I'm not saying Bayesian inference isn't applicable, I'm just cautioning against an careless interpretation of its results. But if you insist on interpreting it in this way then yes, it means the probability of finding a Higgs is lower.

However, as I said above the term "95% confidence" is not related to this reasoning at all. Saying for example "the Higgs mass is not 140 GeV at 95% CL" means precisely: If the Higgs were at 140 GeV, it would have 5% probability of producing the results we measured experimentally. It does not mean "we are 95% sure the Higgs isn't at 140 GeV".

Of course not, but we should discount our belief that the Higgs has a mass at 140GeV by a factor roughly proportionate to the 95% confidence of the result. And I don't think anyone in this thread was actually claiming that we are 95% sure the Higgs is not at 140GeV, that's usually precisely the sort of mistake that relying on Bayesian methods helps you avoid.

    "we should discount our belief that the Higgs has a mass at 140GeV by a factor roughly proportionate to the 95% confidence of the result"

I'm sorry but I don't understand what this means in practice.
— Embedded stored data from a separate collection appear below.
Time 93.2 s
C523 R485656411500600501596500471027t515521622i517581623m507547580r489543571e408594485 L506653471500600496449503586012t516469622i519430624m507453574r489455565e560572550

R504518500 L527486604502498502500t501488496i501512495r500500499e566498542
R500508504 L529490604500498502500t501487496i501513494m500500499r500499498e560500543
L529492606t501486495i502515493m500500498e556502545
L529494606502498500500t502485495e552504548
The first part is a Bayesian belief, while the 95% confidence result comes from frequentist analysis. I'm not sure how you can mix the two.

The difference is that frequentist practice would be to stop at the 95% confidence interval and leave it there, whereas a Bayesian would use that observation to update their probability estimate of the theory being true.
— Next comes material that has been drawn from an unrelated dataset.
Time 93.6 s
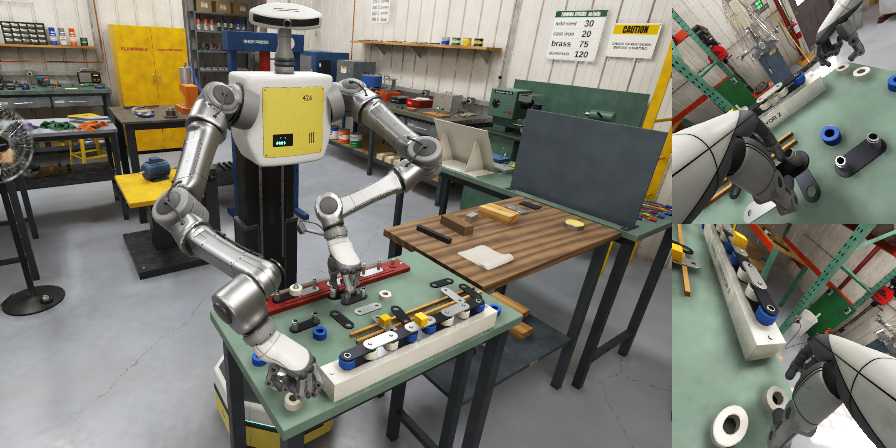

"If the Higgs were at 140 GeV, it would have 5% probability of producing the results we measured experimentally" is the same as P(Observation | Higgs at 140Gev) = .05

So we can say that

  P(Higgs|Observation) = P(Observation|Higgs) * P(Higgs)
                         -------------------------------
                         P(Observation)

So given that getting your new belief about the probability of a Higgs Boson at some energy is going to be updated based on your observation, you can see that it ends up being scaled by that exact confidence result. That's sort of an oversimplification, since really you end up calculating the P(O) scaling factor based on P(O|H) among other things, but I hope you can see how they're closely related in practice.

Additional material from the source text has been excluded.